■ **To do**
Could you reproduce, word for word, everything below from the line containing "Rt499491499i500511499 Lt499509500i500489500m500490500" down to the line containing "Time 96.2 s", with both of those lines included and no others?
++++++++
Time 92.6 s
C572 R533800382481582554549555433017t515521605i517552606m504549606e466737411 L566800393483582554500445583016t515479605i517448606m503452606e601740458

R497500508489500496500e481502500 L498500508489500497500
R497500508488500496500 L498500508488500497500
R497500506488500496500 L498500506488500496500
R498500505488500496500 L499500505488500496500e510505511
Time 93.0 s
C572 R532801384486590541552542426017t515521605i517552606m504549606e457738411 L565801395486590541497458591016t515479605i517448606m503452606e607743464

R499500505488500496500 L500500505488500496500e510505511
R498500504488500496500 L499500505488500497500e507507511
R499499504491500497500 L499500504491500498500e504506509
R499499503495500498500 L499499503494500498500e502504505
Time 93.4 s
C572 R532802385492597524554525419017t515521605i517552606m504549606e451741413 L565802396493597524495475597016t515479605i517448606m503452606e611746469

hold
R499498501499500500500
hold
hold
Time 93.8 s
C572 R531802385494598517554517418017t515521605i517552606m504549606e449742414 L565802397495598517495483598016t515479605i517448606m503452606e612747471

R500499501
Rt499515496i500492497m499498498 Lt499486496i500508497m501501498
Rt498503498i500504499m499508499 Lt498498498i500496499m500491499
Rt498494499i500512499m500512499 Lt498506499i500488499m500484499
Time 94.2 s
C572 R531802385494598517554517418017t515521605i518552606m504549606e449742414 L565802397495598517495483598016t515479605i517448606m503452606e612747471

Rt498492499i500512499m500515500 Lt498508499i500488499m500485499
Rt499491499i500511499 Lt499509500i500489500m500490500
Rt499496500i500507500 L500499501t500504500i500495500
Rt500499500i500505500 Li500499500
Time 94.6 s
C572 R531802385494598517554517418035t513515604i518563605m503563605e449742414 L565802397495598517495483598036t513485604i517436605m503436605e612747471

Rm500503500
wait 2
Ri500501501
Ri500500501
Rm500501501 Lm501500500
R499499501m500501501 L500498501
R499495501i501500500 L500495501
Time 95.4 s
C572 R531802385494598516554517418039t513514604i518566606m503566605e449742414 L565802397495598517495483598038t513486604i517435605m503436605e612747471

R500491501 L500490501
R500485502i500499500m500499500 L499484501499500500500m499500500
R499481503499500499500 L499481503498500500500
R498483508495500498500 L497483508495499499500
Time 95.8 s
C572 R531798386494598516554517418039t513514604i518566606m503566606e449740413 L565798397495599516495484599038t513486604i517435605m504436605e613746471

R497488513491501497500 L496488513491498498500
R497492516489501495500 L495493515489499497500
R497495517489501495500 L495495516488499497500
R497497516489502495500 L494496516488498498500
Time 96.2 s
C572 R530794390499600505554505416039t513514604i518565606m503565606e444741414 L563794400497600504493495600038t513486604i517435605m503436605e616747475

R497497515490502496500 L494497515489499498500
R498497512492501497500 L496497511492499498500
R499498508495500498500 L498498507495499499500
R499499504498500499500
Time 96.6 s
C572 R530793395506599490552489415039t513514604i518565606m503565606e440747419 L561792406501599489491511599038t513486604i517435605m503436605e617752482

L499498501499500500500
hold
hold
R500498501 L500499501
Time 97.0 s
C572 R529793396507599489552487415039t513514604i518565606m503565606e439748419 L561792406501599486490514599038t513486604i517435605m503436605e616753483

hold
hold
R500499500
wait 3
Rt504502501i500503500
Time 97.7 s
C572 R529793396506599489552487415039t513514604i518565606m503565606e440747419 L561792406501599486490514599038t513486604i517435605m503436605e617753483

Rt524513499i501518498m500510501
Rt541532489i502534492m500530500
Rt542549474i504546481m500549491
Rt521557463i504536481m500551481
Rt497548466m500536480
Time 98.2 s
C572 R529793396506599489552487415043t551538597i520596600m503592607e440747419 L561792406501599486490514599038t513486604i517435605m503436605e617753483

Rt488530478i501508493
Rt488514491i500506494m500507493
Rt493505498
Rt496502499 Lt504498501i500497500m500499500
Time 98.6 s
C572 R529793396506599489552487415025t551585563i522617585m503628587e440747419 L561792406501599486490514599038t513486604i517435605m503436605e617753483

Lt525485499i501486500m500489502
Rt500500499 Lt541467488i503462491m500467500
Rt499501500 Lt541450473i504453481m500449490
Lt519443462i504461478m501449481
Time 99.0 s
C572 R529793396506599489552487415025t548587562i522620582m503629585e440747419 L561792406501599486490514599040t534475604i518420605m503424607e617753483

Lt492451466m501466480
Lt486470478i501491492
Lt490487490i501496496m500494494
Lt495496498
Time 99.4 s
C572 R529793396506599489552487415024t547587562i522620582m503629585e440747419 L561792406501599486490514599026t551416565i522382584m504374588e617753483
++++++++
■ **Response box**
Rt499491499i500511499 Lt499509500i500489500m500490500
Rt499496500i500507500 L500499501t500504500i500495500
Rt500499500i500505500 Li500499500
Time 94.6 s
C572 R531802385494598517554517418035t513515604i518563605m503563605e449742414 L565802397495598517495483598036t513485604i517436605m503436605e612747471

Rm500503500
wait 2
Ri500501501
Ri500500501
Rm500501501 Lm501500500
R499499501m500501501 L500498501
R499495501i501500500 L500495501
Time 95.4 s
C572 R531802385494598516554517418039t513514604i518566606m503566605e449742414 L565802397495598517495483598038t513486604i517435605m503436605e612747471

R500491501 L500490501
R500485502i500499500m500499500 L499484501499500500500m499500500
R499481503499500499500 L499481503498500500500
R498483508495500498500 L497483508495499499500
Time 95.8 s
C572 R531798386494598516554517418039t513514604i518566606m503566606e449740413 L565798397495599516495484599038t513486604i517435605m504436605e613746471

R497488513491501497500 L496488513491498498500
R497492516489501495500 L495493515489499497500
R497495517489501495500 L495495516488499497500
R497497516489502495500 L494496516488498498500
Time 96.2 s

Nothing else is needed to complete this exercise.